LangChain also offers a FakeEmbeddings class to test your pipeline without making actual calls to the embedding providers.

# Use fake embeddings to test your pipeline
from langchain.embeddings import FakeEmbeddings

embeddings = FakeEmbeddings(size=1481)

text = "This is a sample query."

query_result = embeddings.embed_query(text)
print(query_result)
print(len(query_result))

OpenAI embedding models cannot embed text that exceeds a maximum length e.g. for the text-embedding-ada-002 model with cl100k_base encoding, the maximum context length is 8191 tokens. If the provided text length exceeds the stated maximum, you'll get an error. Here is an example.

# Request with context length > 8191 throws an error
from langchain.embeddings import OpenAIEmbeddings

embeddings = OpenAIEmbeddings(openai_api_key=openai_api_key)

long_text = 'Hello ' * 10000

query_result = embeddings.embed_query(long_text)
print(query_result)

*** Response ***
openai.error.InvalidRequestError: This model's maximum context length is 8191 tokens, however you requested 10001 tokens (10001 in your prompt; 0 for the completion). Please reduce your prompt; or completion length.
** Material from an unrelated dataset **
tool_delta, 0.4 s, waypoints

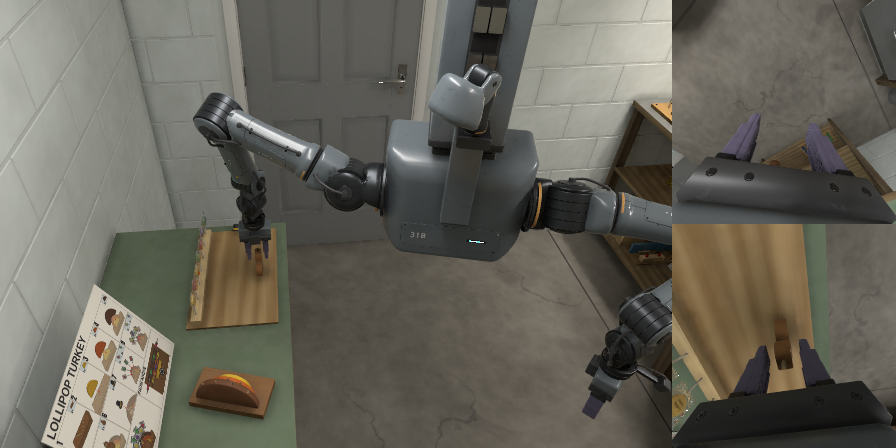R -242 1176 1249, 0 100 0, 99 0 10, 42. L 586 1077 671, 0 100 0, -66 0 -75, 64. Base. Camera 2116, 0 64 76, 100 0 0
To deal with this, you can either truncate the input text length, or chunk the text and embed each chunk individually. A naive example of truncation could be:

max_tokens = 8191

truncated_text = long_text[:max_tokens]

However, because context length is measured in tokens, the right way to do this is to tokenise the input text with tiktoken before truncating it. Unfortunately, both the embed_query and embed_documents methods only support a string input at the moment, so we need to re-convert the tokens to a string before embedding. Run !pip install tiktoken before executing this code.

# Truncate input text length using tiktoken
import tiktoken
from langchain.embeddings.openai import OpenAIEmbeddings

embeddings = OpenAIEmbeddings(openai_api_key=openai_api_key)

max_tokens = 8191
encoding_name = 'cl100k_base'

long_text = 'Hello ' * 10000

# Tokenize the input text before truncating it
encoding = tiktoken.get_encoding(encoding_name)
truncated_text = encoding.encode(long_text)[:max_tokens]

# Re-convert the tokens to a string before embedding
truncated_text = encoding.decode(tokens)

query_result = embeddings.embed_query(truncated_text)
print(query_result)
print(len(query_result))

The OpenAI Cookbook offers sample code for several use cases that can you use in conjunction with LangChain - text classification, question-answering for Wikipedia articles, recommendations, semantic text search, sentiment analysis with zero-shot classification, and more.

In addition to truncation, I mentioned chunking as a method to deal with large text inputs. However, to search over many vectors quickly, repeatedly calling OpenAI embedding models is neither efficient nor cost effective. Instead, you should use vector databases like Chroma, Weaviate, Pinecone, Qdrant, Milvus, and others. We'll cover vector databases in the post on Indexes later.